Figure 2 .

Podocyte-specific NFAT activation in mice carrying the APOL1 G1 allele (G1 TT) causes increased proteinuria, serum BUN and renal lipid accumulation. (A) Experimental design to generate wildtype; Podocin-rtTA; NFATc1^nuc mice (DT), APOL1 G0; Podocin-rtTA; NFATc1^nuc (G0 TT) and APOL1 G1; Podocin-rtTA; NFATc1^nuc (G1 TT) transgenic mice (upper panel). Doxycycline induction was initiated at 6 weeks of age and was continued for 18 weeks. Mice were sacrificed at 24 weeks of age (lower panel). (B) Urinary albumin-to-creatinine ratio in DT, G0 TT mice and G1 TT mice.

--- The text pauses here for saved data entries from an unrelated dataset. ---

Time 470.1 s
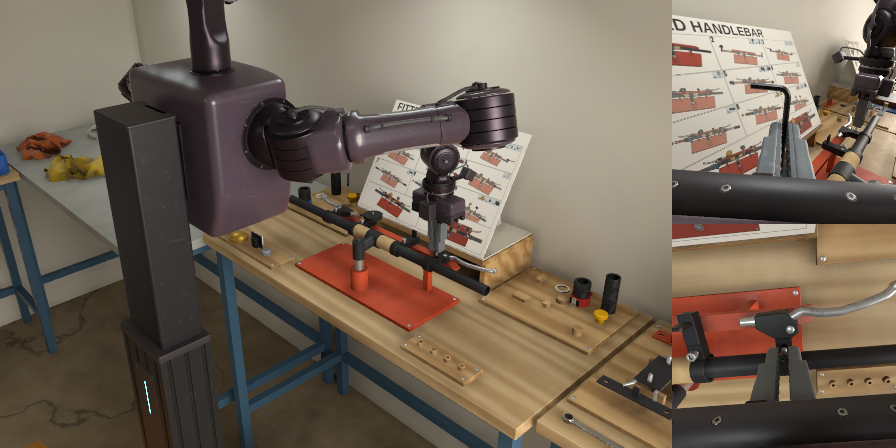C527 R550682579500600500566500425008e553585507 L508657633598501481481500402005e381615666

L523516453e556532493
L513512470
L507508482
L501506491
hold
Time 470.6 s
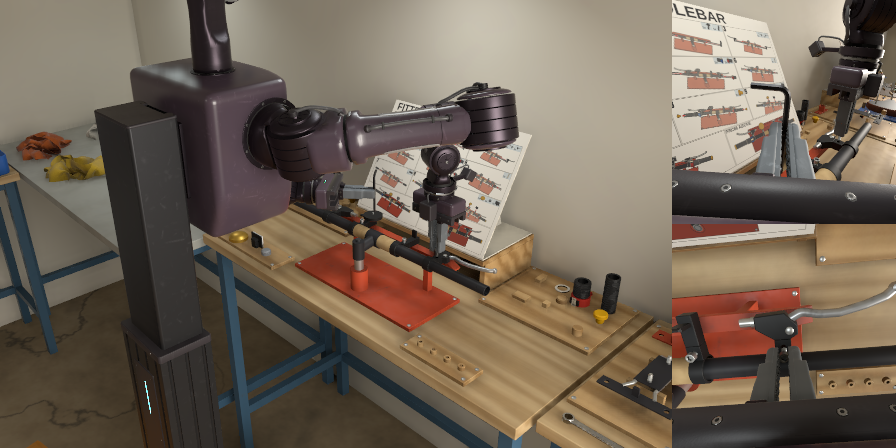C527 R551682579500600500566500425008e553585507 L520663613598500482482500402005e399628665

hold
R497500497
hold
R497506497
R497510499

Urines were collected before doxycycline induction and 1, 6, 12, 18 weeks after induction (n = 6). (C) Scatter plots of BUN level of TT mice fed doxycycline chow for 18 weeks (n = 6–7). (D) Representative Oil Red-O (ORO) images of stained kidney cortices sections from TT mice fed doxycycline chow for 18 weeks (scale bars: 50 μm) and quantification of the number of glomeruli with lipid droplets (LD) in ORO stained slides from four mice per group (n = 4). (E) Scatter plots of cholesterol ester (ce), triglyceride (TG) and total cholesterol (TC) contents in kidney cortices of TT mice fed doxycycline chow for 18 weeks. Values are normalized to protein concentrations (n = 5–6). (F) Correlation analyses between the ce content of kidney cortices and BUN and between the TG content of kidney cortices and BUN (n = 17). (G) Representative images of kidney cortices of TT mice fed doxycycline chow for 18 weeks stained with WT1 (green) to detect podocytes and DAPI (blue) to reveal nuclei (scale bars: 25 μm) and quantification of the average number of WT1-positive podocytes per glomerulus in WT1 stained slides from three mice per group (n = 3). The error bars represent mean ± SD of biologically independent experiments. One-way ANOVA followed by Dunnett’s test (B–E and G); Pearson’s correlation coefficient (F). ^*P (^#P) < 0.05, ^**P (^##P) < 0.01, ^***P (^###P) < 0.001. ^#DT compared with G1 TT, ^*G0 TT compared with G1 TT.